Quanto tempo serve: una settimana per godervi il percorso con calma, alternando terme, natura e degustazioni.

Perché scegliere queste destinazioni nel 2026

Cosa accomuna Louisiana, Tōhoku e Mornington Peninsula? Sono luoghi che offrono esperienze autentiche, lontane dal turismo di massa che sta letteralmente soffocando le mete più famose. Sono destinazioni che rispettano l’ambiente e le culture locali, che vi permettono di viaggiare in modo più consapevole e responsabile.

Il turismo sta cambiando. Non vogliamo più solo “vedere” posti, vogliamo “viverli”. Non cerchiamo solo la foto perfetta per i social, ma esperienze che ci arricchiscono davvero. E queste tre destinazioni offrono esattamente questo: autenticità, cultura profonda, natura incontaminata, incontri veri con le persone del posto.

La Louisiana vi insegnerà che l’America non è solo quella delle grandi città della costa, ma anche quella del profondo Sud con le sue contraddizioni, la sua storia complessa, la sua cultura vivacissima.

Il Tōhoku vi mostrerà un Giappone lento, spirituale, naturale, completamente diverso dalla frenesia di Tokyo. Un Giappone dove potete ancora perdervi senza incontrare un altro turista per ore.

La Mornington Peninsula vi farà capire che l’Australia non è solo Sydney e la Grande Barriera Corallina, ma anche benessere termale, cultura aborigena, vini eccellenti e paesaggi marini straordinari.

I consigli pratici di Tre passi nel mondo

Prenotate con anticipo: queste destinazioni stanno diventando sempre più popolari. Se volete evitare i prezzi alle stelle e assicurarvi le sistemazioni migliori, iniziate a pianificare ora!

Viaggiate con rispetto: soprattutto quando visitate comunità indigene o luoghi sacri, informatevi prima sulle regole e sui comportamenti appropriati. Il rispetto è fondamentale.

Prendetevi tempo: questi non sono viaggi da fare di corsa in una settimana. Sono destinazioni che meritano tempo, lentezza, immersione totale.

Apritevi alle esperienze: provate la cucina locale anche se sembra strana, partecipate ai rituali quando vi viene offerto, parlate con le persone. È così che i viaggi diventano memorabili!

Documentatevi prima: leggete libri, guardate documentari, informatevi sulla storia e la cultura dei luoghi che visiterete. Arriverete più preparati e apprezzerete molto di più.

Le considerazioni della redazione di threegirlstravel.com

Se dovessimo scegliere una sola di queste tre destinazioni per il 2026? Impossibile! Sono così diverse che la scelta dipende solo da cosa cercate in questo momento della vostra vita.

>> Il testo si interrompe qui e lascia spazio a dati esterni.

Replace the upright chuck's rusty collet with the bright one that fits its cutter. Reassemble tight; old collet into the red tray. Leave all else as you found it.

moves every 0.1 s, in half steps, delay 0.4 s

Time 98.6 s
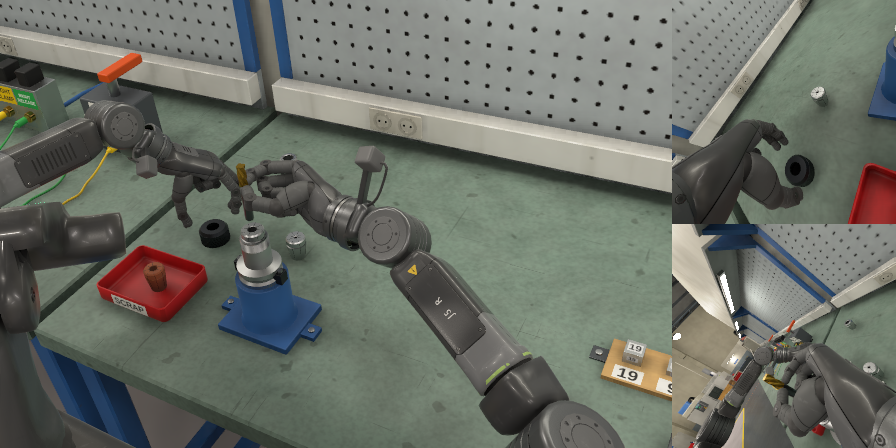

Se volete musica, cibo piccante e una full immersion nella cultura americana più autentica, scegliete la Louisiana. Se cercate spiritualità, natura e un Giappone lontano dagli stereotipi, il Tōhoku vi aspetta. Se sognate benessere, terme vista oceano e cultura aborigena, la Mornington Peninsula è perfetta.

Ma sapete cosa vi diciamo? Mettetele tutte e tre nella vostra lista dei desideri! Non devono per forza essere tutte nel 2026. Possono diventare i vostri prossimi tre grandi viaggi, quelli che ricorderete per sempre, quelli che vi cambieranno il modo di vedere il mondo.

Perché viaggiare non è solo spostarsi da un posto all’altro. È aprire la mente, il cuore, l’anima. È capire che il mondo è molto più grande e complesso di quanto pensiamo. È tornare a casa diversi da come siamo partiti.

E questi tre luoghi hanno il potere di fare esattamente questo: trasformarvi attraverso la bellezza, la cultura, la natura, gli incontri. Non sono viaggi facili o scontati, sono avventure vere che richiedono curiosità, apertura mentale e voglia di mettersi in gioco.

Ma fidatevi: ne varrà ogni singolo momento, ogni singolo dollaro speso, ogni singola emozione provata!